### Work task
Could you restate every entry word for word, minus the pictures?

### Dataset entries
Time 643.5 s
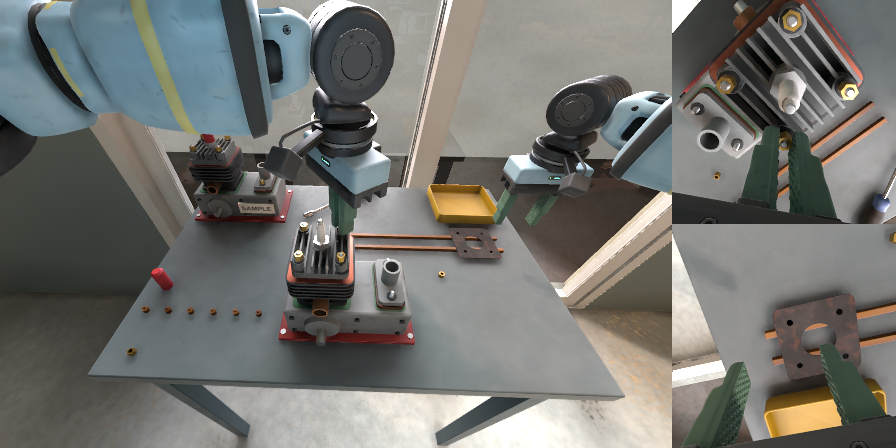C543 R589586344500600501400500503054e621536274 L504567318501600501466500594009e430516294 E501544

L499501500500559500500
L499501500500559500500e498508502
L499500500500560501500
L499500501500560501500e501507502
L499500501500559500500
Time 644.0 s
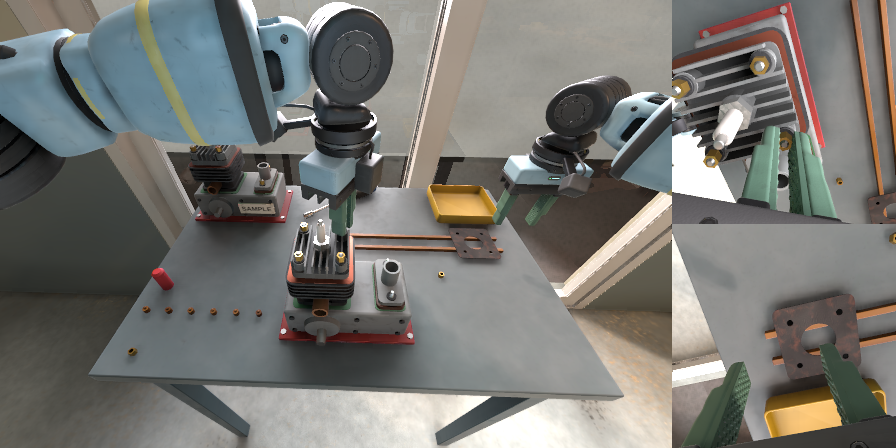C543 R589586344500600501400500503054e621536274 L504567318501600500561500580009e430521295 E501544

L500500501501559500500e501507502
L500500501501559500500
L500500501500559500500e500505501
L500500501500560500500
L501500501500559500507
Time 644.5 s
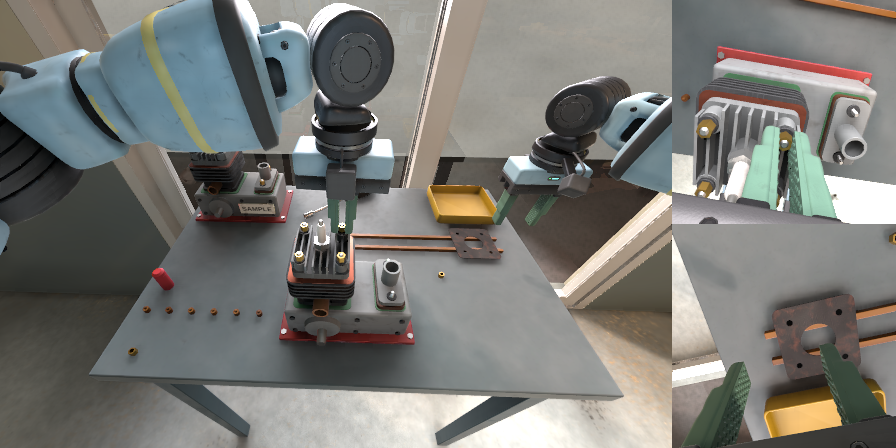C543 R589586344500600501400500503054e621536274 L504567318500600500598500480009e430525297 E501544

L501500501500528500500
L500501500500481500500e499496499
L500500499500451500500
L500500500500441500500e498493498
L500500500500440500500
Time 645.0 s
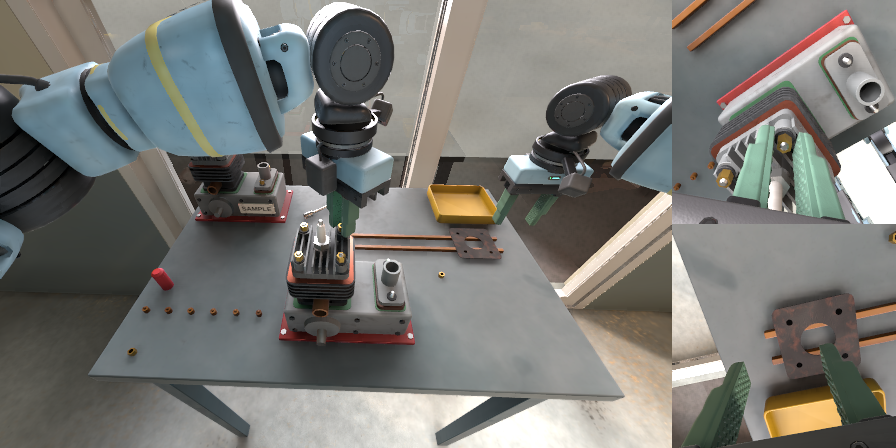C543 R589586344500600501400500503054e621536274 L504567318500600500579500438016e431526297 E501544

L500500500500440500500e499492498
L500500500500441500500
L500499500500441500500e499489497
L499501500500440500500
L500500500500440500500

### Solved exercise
Time 643.5 s
C543 R589586344500600501400500503054e621536274 L504567318501600501466500594009e430516294 E501544

L499501500500559500500
L499501500500559500500e498508502
L499500500500560501500
L499500501500560501500e501507502
L499500501500559500500
Time 644.0 s
C543 R589586344500600501400500503054e621536274 L504567318501600500561500580009e430521295 E501544

L500500501501559500500e501507502
L500500501501559500500
L500500501500559500500e500505501
L500500501500560500500
L501500501500559500507
Time 644.5 s
C543 R589586344500600501400500503054e621536274 L504567318500600500598500480009e430525297 E501544

L501500501500528500500
L500501500500481500500e499496499
L500500499500451500500
L500500500500441500500e498493498
L500500500500440500500
Time 645.0 s
C543 R589586344500600501400500503054e621536274 L504567318500600500579500438016e431526297 E501544

L500500500500440500500e499492498
L500500500500441500500
L500499500500441500500e499489497
L499501500500440500500
L500500500500440500500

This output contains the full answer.